All the VMs will be provisioned with the DLVM image with NVidia drivers preinstalled. The VMs will download the training docker image and invoke the training start command. The training container is available here . And you can find the fine tuning scripts here.
The container image has some pre-installed packages and configuration. This includes:
- Transformer libraries and deepspeed with compiled ops
- ssh server that allows deepspeed launcher to launch training inside the container
- Google Cloud logging agent to collect logs from the container and publish to the cloud.
- Training scripts
The head node will invoke the head script which:
- Configures ssh to talk to all servers in the cluster
- Configures fluentd to collect logs
- Invokes deepspeed with correct config to run the training script using ZeRO stage 3
In turn, deepspeed would use its default ssh launcher to launch the training scripts on all cluster containers.
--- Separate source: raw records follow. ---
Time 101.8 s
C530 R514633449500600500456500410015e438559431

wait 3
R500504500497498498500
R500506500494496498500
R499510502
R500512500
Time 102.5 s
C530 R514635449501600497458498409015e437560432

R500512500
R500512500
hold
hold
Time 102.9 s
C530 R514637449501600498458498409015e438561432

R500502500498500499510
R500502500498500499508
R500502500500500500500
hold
After the training container provisions the cluster, it will start downloading the model weights and dataset and will kick off training after. It will show the following message:
Waiting for training to start...
This could take up to 20 minutes depending on the size of your model and data.
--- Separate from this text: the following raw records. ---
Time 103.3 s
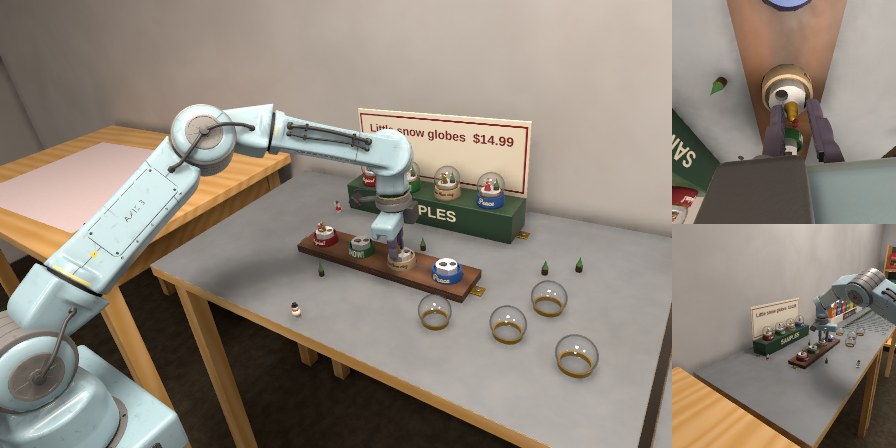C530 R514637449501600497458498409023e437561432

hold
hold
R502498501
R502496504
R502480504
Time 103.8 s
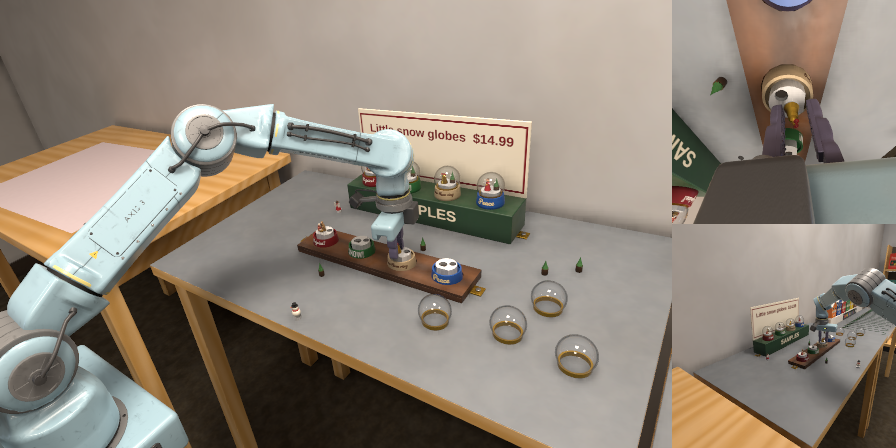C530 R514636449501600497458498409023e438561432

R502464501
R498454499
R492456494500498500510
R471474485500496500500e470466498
The training scripts use the Huggingface transformer library to finetune a summarization task on the given dataset. To save the progress of training as it goes, we create a training callback that uploads each checkpoint to GCS. The call back looks like this:
class GCSSaveCallback(TrainerCallback):
"""A [`TrainerCallback`] that handles checkpoints.
"""
def on_save(self, args: TrainingArguments, state: TrainerState,
control: TrainerControl, **kwargs):
checkpoint_folder = f'checkpoint-{state.global_step}'
local_output_dir = os.path.join(args.output_dir, checkpoint_folder)
if not os.path.exists(local_output_dir):
logging.error(
'Check point called for a non existing checkpoint %s',
local_output_dir,
)
return
gcs_root, gcs = utils.gcs_path(FLAGS.gcs_output)
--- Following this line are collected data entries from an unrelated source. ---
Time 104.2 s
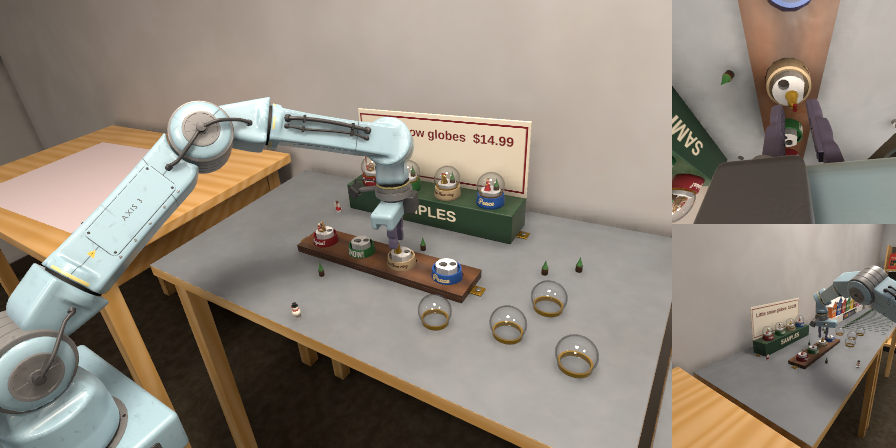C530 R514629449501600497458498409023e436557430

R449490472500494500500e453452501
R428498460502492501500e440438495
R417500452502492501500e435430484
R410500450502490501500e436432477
gcs_output_dir = os.path.join(gcs_root, local_output_dir)
logging.info('Uploading %s....', gcs_output_dir)
gcs.put(local_output_dir, gcs_output_dir, recursive=True)
return None
When the model is completely trained, we save the final copy to GCS.
When the model finishes training, we run our evaluation to collect the model accuracy number. In this case, since it is a summarization task, we collect ROUGE scores for the model. You can learn more about ROUGE scores here. Once we have the final scores, we save them along the model to GCS. By saving the model metrics along with the model, we are able to figure out the model performance just by looking at the saved model without having to run evaluation again as in the example below:
Now that our model is ready, we want to provide it as a service for authorized users to call. This can serve as a backend to a frontend web application. We go with a simple and quick solution to demo our model. For this purpose, we use Vertex AI Prediction which provides us with the quickest path to serve our model.
We package the model serving code in a simple prediction container which is available here. The container packs a Flask server with a simple python script that uses deepspeed to perform prediction from the model. It implements the necessary REST APIs required by Vertex AI Prediction.
For larger models or production class deployment, we can deploy directly to GKE and use Triton Inference Server. See an example with T5.
The pipeline only supports data that is loadable using load_dataset. It works well for data less than 100GB. For larger dataset, users will need to write custom processing scripts on Dataflow.
The pipeline VM types supported by GCP Compute Engine. For a full list, check GCE GPU Platforms. You can create a cluster of any size as long as you have the quota for it.
For the summarization task, we support any sequence to sequence model in the huggingface.co model repository. This includes T5, mT5, BART and Marian models. For more information about sequence 2 sequence models, check here. The model can be of any size as long as corresponding parameters (batch size, number of nodes, number of GPUs, etc ..) can make the model fit into the compute cluster.
Currently we support SKUs that are available for Vertex AI Prediction which can be found here.